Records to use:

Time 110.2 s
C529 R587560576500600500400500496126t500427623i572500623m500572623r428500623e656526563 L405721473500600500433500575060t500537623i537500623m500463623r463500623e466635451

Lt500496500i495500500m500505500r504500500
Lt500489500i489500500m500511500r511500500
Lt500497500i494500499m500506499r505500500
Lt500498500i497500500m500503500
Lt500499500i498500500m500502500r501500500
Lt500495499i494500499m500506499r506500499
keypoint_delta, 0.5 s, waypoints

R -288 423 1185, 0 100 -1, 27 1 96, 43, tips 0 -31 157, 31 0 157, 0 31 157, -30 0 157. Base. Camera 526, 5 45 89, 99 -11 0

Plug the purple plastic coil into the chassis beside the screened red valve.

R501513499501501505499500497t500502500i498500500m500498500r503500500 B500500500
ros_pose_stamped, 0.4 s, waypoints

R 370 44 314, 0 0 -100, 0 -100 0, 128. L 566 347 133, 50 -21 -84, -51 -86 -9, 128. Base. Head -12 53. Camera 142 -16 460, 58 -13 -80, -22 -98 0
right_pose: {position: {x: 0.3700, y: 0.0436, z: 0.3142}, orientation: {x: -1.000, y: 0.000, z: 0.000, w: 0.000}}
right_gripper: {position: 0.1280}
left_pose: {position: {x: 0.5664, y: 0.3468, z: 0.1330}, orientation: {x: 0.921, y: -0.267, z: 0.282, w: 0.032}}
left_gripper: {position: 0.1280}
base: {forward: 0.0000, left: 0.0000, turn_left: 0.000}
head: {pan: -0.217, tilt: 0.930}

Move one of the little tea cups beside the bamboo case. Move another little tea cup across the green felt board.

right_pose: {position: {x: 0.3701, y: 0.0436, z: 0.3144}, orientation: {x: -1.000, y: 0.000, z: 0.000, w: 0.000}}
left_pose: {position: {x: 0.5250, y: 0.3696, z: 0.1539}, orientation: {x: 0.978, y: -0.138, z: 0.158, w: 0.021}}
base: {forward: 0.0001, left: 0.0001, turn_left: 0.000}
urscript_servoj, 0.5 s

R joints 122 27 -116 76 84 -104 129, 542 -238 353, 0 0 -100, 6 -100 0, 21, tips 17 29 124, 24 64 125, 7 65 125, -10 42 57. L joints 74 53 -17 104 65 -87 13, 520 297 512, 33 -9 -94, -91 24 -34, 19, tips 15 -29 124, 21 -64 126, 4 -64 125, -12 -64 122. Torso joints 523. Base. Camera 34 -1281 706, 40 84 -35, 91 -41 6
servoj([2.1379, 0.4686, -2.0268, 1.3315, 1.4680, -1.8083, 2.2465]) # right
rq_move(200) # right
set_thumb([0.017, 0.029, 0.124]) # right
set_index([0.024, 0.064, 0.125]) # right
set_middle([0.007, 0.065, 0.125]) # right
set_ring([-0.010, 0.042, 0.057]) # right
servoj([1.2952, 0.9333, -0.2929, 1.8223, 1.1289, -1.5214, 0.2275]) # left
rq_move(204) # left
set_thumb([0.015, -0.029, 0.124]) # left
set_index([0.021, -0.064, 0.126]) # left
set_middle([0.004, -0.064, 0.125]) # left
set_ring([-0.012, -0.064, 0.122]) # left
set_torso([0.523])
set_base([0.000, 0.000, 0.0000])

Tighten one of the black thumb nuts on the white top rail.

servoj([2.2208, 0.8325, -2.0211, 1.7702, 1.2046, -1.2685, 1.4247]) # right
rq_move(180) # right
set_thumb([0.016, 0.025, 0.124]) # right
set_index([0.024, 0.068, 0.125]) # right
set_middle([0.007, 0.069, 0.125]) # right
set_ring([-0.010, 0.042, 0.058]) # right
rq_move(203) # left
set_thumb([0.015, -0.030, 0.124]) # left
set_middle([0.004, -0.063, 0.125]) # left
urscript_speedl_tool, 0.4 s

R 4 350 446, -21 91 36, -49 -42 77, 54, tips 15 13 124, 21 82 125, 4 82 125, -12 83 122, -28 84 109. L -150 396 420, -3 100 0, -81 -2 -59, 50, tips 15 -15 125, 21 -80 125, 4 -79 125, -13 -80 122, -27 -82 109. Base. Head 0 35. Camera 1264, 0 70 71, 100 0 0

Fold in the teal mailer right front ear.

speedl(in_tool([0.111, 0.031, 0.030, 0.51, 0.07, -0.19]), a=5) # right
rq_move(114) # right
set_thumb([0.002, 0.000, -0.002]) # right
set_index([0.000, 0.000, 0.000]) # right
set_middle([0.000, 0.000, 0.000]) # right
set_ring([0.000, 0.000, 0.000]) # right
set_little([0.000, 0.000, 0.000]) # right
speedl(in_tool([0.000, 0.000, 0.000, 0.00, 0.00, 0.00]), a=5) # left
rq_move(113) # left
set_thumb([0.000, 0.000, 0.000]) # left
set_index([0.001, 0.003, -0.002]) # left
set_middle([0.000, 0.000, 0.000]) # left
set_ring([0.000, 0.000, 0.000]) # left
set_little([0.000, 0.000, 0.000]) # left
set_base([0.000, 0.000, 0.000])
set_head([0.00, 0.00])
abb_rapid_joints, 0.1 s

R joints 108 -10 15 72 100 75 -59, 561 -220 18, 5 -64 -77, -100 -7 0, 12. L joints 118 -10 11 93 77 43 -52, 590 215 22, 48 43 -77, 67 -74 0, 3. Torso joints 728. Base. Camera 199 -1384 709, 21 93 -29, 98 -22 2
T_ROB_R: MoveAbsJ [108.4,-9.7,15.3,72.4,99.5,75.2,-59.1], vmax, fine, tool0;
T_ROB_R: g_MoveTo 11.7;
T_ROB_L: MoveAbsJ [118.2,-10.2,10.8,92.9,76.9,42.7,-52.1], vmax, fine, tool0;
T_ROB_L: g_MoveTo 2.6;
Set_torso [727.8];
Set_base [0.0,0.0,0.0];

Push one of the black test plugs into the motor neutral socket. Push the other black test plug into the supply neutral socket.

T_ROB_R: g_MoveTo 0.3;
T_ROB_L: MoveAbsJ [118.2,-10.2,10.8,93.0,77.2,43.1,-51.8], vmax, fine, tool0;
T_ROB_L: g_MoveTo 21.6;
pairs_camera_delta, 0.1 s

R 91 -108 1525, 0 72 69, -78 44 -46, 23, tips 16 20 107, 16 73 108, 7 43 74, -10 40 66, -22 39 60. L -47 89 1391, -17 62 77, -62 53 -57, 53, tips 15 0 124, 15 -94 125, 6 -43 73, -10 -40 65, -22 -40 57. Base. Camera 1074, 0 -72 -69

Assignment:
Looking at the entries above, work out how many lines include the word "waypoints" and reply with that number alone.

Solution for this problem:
2